Au-delà de ces biais informationnels, internet et les réseaux constituent également un relais de diffusion efficace de toutes les fausses informations, fake news et autres « faits alternatifs », propagandes et idéologies... A cet égard, on peut déplorer le fait que la quasi-totalité de la population n’ait pas reçu de formation sur la façon de rechercher, de sélectionner et d’analyser l’information disponible sur internet et les réseaux, de façon à éviter les pièges et les risques les plus courants. Dans ce domaine comme ailleurs, une éducation à la pensée critique (constructive) serait la bienvenue.

 

[1] (1) The Association between Social Media Use and Eating Concerns among US Young Adults. Jaime E. Sidani, Ariel Shensa, Beth Hoffman, Janel Hanmer, Brian A. Primack, Journal of the academy of nutrition and dietetics. September 2016 Volume 116, Issue 9, Pages 1465–1472.

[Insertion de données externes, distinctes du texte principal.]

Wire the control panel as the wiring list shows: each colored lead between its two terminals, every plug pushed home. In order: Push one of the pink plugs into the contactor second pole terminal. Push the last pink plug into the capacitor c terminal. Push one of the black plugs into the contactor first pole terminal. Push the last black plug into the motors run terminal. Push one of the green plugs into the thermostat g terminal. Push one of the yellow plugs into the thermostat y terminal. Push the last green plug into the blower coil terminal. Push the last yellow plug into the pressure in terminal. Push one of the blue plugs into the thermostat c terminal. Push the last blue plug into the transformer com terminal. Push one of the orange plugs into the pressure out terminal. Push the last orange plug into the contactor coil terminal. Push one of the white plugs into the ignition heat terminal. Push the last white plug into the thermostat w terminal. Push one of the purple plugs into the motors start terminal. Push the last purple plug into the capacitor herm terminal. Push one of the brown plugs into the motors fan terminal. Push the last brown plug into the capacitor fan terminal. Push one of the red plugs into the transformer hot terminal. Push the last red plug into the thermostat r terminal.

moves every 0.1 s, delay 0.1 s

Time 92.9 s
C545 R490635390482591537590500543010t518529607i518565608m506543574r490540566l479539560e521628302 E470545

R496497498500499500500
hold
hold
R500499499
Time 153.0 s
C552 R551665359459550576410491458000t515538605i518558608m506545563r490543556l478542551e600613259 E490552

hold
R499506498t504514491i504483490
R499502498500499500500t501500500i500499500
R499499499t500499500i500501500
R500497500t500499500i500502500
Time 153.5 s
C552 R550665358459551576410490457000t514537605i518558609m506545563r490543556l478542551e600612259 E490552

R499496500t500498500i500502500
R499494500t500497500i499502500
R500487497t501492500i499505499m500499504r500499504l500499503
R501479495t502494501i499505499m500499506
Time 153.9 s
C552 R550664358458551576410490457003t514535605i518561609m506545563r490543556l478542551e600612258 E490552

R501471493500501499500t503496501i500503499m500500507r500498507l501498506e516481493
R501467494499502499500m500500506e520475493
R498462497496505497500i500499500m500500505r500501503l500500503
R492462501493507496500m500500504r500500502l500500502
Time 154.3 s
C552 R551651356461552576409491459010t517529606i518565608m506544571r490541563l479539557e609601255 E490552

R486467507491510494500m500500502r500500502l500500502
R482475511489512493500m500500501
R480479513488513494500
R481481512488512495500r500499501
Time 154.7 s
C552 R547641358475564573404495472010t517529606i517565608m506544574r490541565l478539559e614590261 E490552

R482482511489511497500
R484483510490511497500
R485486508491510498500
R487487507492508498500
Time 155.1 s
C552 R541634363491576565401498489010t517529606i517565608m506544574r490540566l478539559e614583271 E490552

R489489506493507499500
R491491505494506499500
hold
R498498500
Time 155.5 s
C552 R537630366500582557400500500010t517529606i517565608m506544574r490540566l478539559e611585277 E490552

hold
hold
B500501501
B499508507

[2] Le phénomène « pro-ana ». Troubles alimentaires et réseaux sociaux. Antonio Casilli et Paola Tubaro. Éd. Presses de l'École des Mines, 2016.

[3] Bronner G (2013). La Démocratie des crédules, PUF, Paris.

[4] Article publié sur Neurologicablog, le 6 avril 2015

[5]  “Searching for Explanations: How the Internet Inflates Estimates of Internal Knowledge;” Matthew Fisher, MA, Mariel K. Goddu, BA, and Frank C. Keil, PhD; Yale University; Journal of Experimental Psychology: General; online March 31, 2015.